Ruth Porat couldn’t have been clearer: Alphabet Inc’s chief financial officer said on Thursday that Google’s parent needed to step up investment to boost traffic.
Analysts agreed. Investors weren’t so sure.
The company’s shares closed down 5.46 percent at $737.42 on Friday, their biggest one-day percentage drop since October 2012.
The search giant’s first-quarter earnings fell short of estimates, largely because it spent more to build traffic for its mobile advertising services.
Analysts, though, focused on the 20 percent rise in revenue from Google’s websites, a key metric that met most expectations.
“When the misses are more headline than real. And fundamental trends are intrinsically impressive. And valuation looks compelling. Then that’s when you buy,” RBC Capital Markets analyst Mark Mahaney said in a client note.
Susquehanna Financial Group analysts agreed. “While headline numbers missed, the key revenue number was fine,” they wrote.
Several brokerages, including Susquehanna, cut their price targets on Alphabet, but maintained “buy” recommendations.

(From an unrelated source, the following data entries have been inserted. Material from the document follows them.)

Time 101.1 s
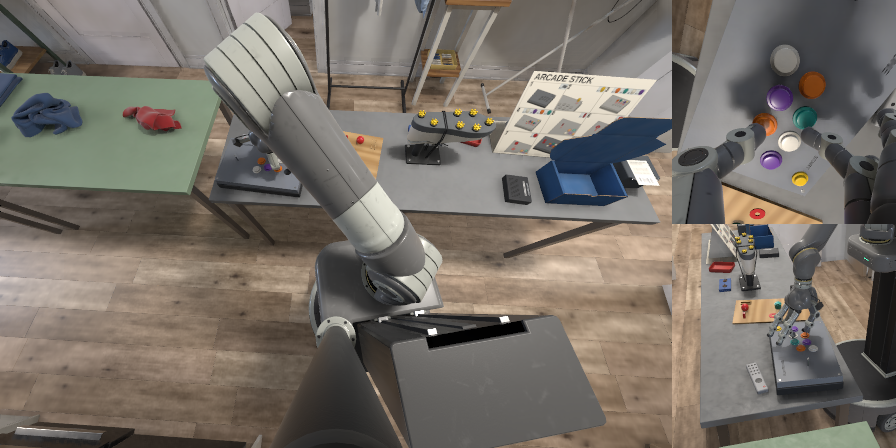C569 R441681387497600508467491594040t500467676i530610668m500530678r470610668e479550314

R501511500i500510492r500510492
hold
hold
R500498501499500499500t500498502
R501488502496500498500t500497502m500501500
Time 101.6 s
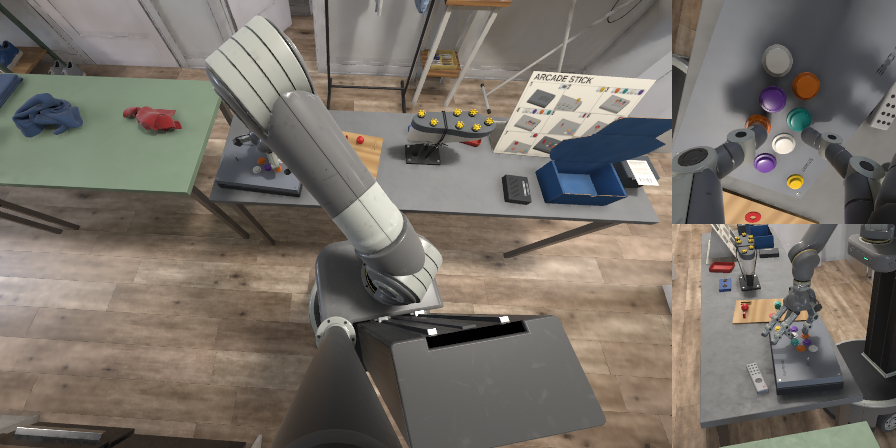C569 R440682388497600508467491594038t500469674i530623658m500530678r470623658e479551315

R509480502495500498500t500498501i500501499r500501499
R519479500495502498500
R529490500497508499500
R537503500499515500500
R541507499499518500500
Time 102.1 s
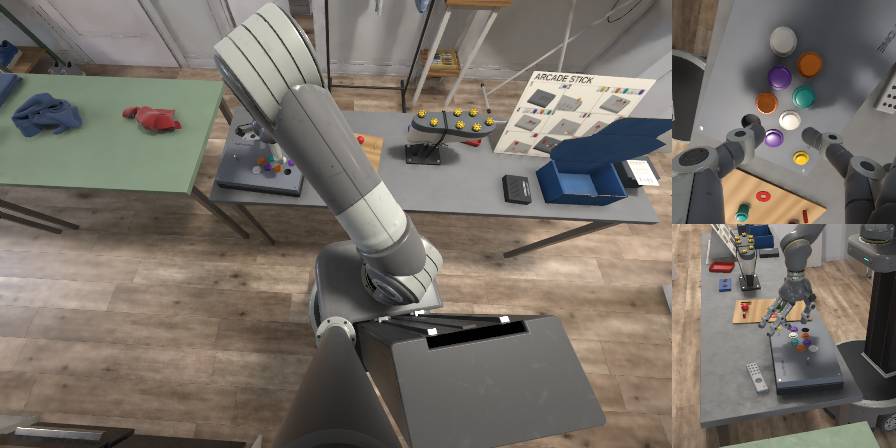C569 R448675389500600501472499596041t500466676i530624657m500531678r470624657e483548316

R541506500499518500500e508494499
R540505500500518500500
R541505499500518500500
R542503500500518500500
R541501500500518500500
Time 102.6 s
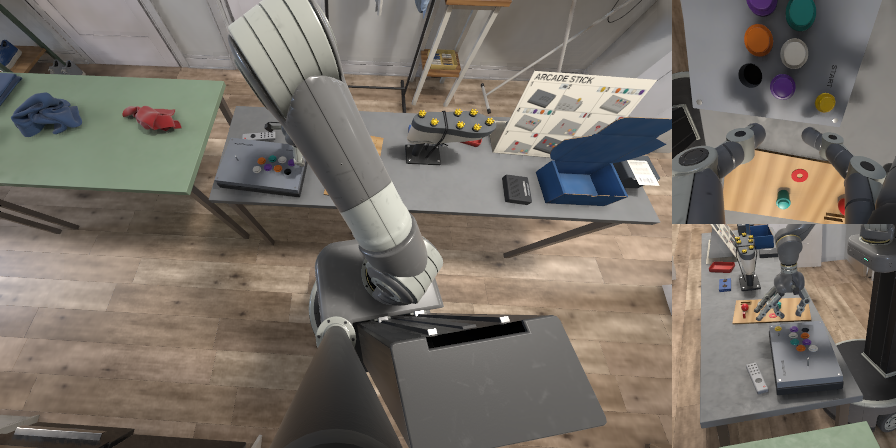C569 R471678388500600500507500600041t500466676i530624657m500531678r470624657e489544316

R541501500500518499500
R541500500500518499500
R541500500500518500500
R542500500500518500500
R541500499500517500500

RBC maintained its $1,000 price target.
The same drivers that are helping Alphabet’s revenue growth – mobile, buying and selling of automated ads and YouTube – are bringing with them slightly higher costs that could continue in the short term, Canaccord Genuity analysts wrote in a note.
Alphabet said traffic acquisition costs totaled $3.8 billion and accounted for 21 percent of ad revenue in the first quarter, reflecting the ongoing shift to mobile and the growing importance of automated, or “programmatic”, advertising.
At its core, Mahaney said, Alphabet is largely an advertising company and the strength of this business continued to show in the quarter, with a high rate of absolute growth – “no small feat on a nearly $70 billion ad business.”
Google’s ad revenue rose 16.2 percent to $18.02 billion in the quarter while the number of ads jumped 29 percent.
“We feel this was a solid quarter, but the ‘least good’ of the past five, each one of which took the stock higher,” Canaccord analysts said.
At least 11 brokerages cut their price targets on the stock, by as much as $80, but none downgraded the stock.
Macquarie and Deutsche Bank raised their price targets by $20 – Deutsche Bank to $1,100 and Macquarie to $890.
Of the 51 analysts covering the stock, 48 rate it “buy” or higher and three have a “hold”. No one recommends selling.
Up to Thursday’s close, Alphabet’s shares had risen 42 percent in the past year.